5. The President and other executive officials have described theTSP’s activities, which were conducted outside the procedures of the Foreign Intelligence Surveillance Act (“FISA”) and without authorization by the Foreign Intelligence Surveillance Court (“FISC”), as narrowly targeting for interception the international communications of persons linked to Al Qaeda.
6. The Attorney General and the Director of National Intelligence have since publicly admitted that the TSP was only one particular aspect of the surveillance activities authorized by the Program Order.
7. In addition to eavesdropping on or reading specific communications, Defendants have indiscriminately intercepted the communications content and obtained the communications records of millions of ordinary Americans as part of the Program authorized by the President.
8. The core component of the Program is Defendants’ nationwide network of sophisticated communications surveillance devices, attached to the key facilities of telecommunications companies such as AT&T that carry Americans’ Internet and telephone communications.
9. Using this shadow network of surveillance devices, Defendants have acquired and continue to acquire the content of a significant portion of the phone calls, emails, instant messages, text messages, web communications and other communications, both international and domestic, of practically every American who uses the phone system or the Internet, including Plaintiffs and class members, in an unprecedented suspicionless general search through the nation’s communications networks.
10. In addition to using surveillance devices to acquire the domestic and international communications content of millions of ordinary Americans, Defendants have unlawfully solicited and obtained from telecommunications companies such as AT&T the complete and ongoing disclosure of the private telephone and Internet transactional records of those companies’ millions of customers (including communications records pertaining to Plaintiffs and class members), communications records indicating who the customers communicated with, when and for how long, among other sensitive information.

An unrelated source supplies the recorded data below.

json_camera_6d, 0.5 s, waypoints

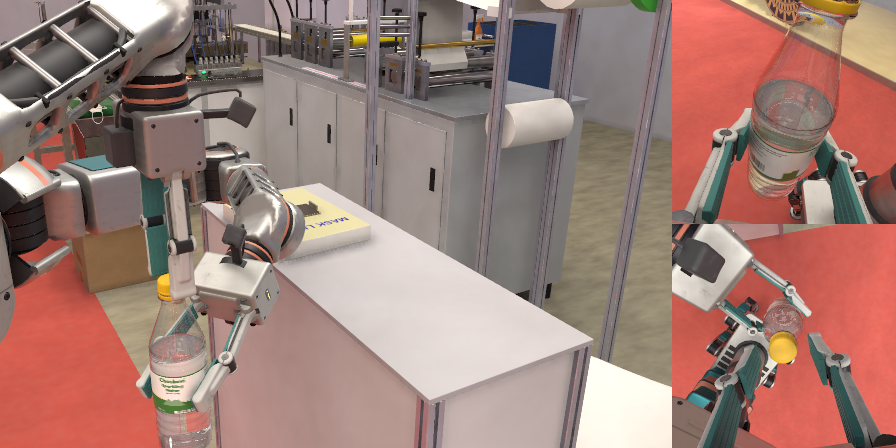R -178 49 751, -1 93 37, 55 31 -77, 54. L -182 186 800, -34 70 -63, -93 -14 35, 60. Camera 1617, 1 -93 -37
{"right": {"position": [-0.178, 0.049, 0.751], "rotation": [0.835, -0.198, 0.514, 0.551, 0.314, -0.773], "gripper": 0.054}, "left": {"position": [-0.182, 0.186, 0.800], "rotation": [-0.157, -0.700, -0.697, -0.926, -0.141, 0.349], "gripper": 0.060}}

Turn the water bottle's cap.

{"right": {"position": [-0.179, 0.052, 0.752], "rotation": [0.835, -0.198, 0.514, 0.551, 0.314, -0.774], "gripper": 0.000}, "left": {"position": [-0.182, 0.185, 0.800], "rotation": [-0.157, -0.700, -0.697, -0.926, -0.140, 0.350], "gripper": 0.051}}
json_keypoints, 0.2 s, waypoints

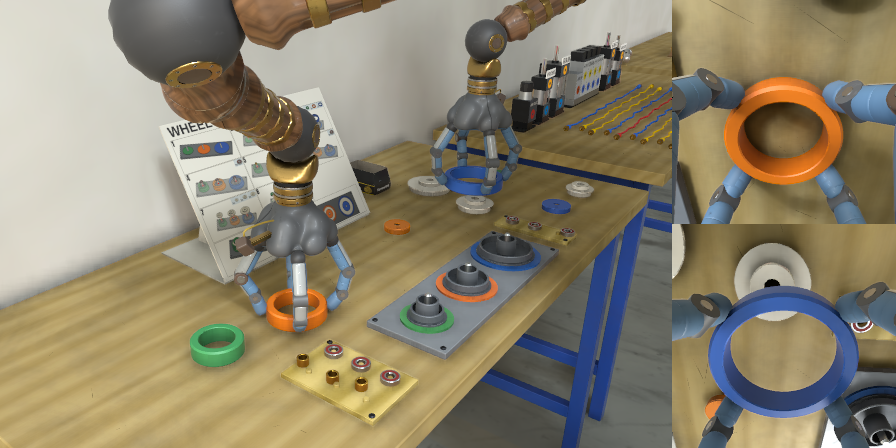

11. This non-content transactional information is analyzed by computers in conjunction with the vast quantity of communications content acquired by Defendants’ network of surveillance devices, in order to select which communications are subjected to personal analysis by staff of the NSA and other Defendants, in what has been described as a vast “data-mining” operation.
12. Plaintiffs and class members are ordinary Americans who are current or former subscribers to AT&T’s telephone and/or Internet services.
13. Communications of Plaintiffs and class members have been and continue to be illegally acquired by Defendants using surveillance devices attached to AT&T’s network, and Defendants have illegally solicited and obtained from AT&T the continuing disclosure of private communications records pertaining to Plaintiffs and class members. Plaintiffs’ communications or activities have been and continue to be subject to electronic surveillance.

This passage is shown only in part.